The channel implementation in this library was highly influenced by Go, but also incorporates ideas from Clojure's core.async library. Runtime differences aside, this channel library is functionally equivalent to Go and even includes a few features Go does not.
Example Programs
Every code example in the channel chapters of both A Tour of Go and Go By Example has been reproduced in Ruby. The code can be found in the examples directory of the source repository. Many of those examples appear in the documentation below, but many do not.
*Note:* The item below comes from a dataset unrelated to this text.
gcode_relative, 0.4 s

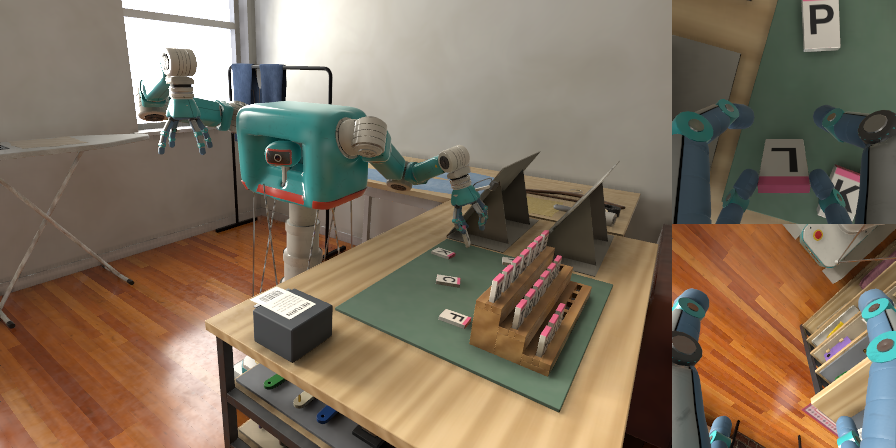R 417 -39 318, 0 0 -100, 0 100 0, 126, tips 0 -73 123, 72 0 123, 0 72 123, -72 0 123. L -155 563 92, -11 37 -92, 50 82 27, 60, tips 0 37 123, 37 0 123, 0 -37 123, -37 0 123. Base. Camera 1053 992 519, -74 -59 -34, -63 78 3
They are a valuable resource for learning how to use channels.
Additional Resources
- "A Tour of Go" channels exercises
- "Go By Example" channels exercises
- "Effective Go" concurrency chapters
- "Concurrency Is Not Parallelims" conference presentation by Rob Pike, principal designer of Go
- "Clojure core.async Channels" blog post by Rich Hickey, inventor of Clojure
- Clojure core.async API reference
Goroutines
The Go programming language uses "goroutines" as the core concurrency mechanism. A goroutine is little more than an independently executing function, multiplexed with all other goroutines onto a thread pool managed by the runtime. Ruby has a very different runtime so true goroutines are not possible. Instead, a Channel.go method is provided for running a block asynchronously, multiplexed onto a special thread pool reserved just for Channel
operations. This is similar to what Clojure does with the go
function from the core.async library.
puts "Main thread: #{Thread.current}"
Concurrent::Channel.go do
puts "Goroutine thread: #{Thread.current}"
end
# Main thread: #<Thread:0x007fcb4c8bc3f0>
# Goroutine thread: #<Thread:0x007fcb4c21f4e8>
Although it is possible to use Channel.go
independent of channels or to use channels with other asynchronous processing tools (such as Future
and Actor
), mixing the tools is not advised. Most high-level asynchronous processing tools already have a queue-like mechanism built in. Adding channels to the mix may indicate a design flaw. Conversely, Channel.go
provides no mechanism for coordination and communication. That's what channels are for. Additionally, strictly using Channel.go
along with channels provides an opportunity for future optimizations, such as Clojure's inversion of control (IOC) threads.
Channel Basics
Channels are "pipes" through which values can be sent. They are thread safe and naturally concurrent. When shared between goroutines they provide a communication mechanism for coordinating asynchronous actions.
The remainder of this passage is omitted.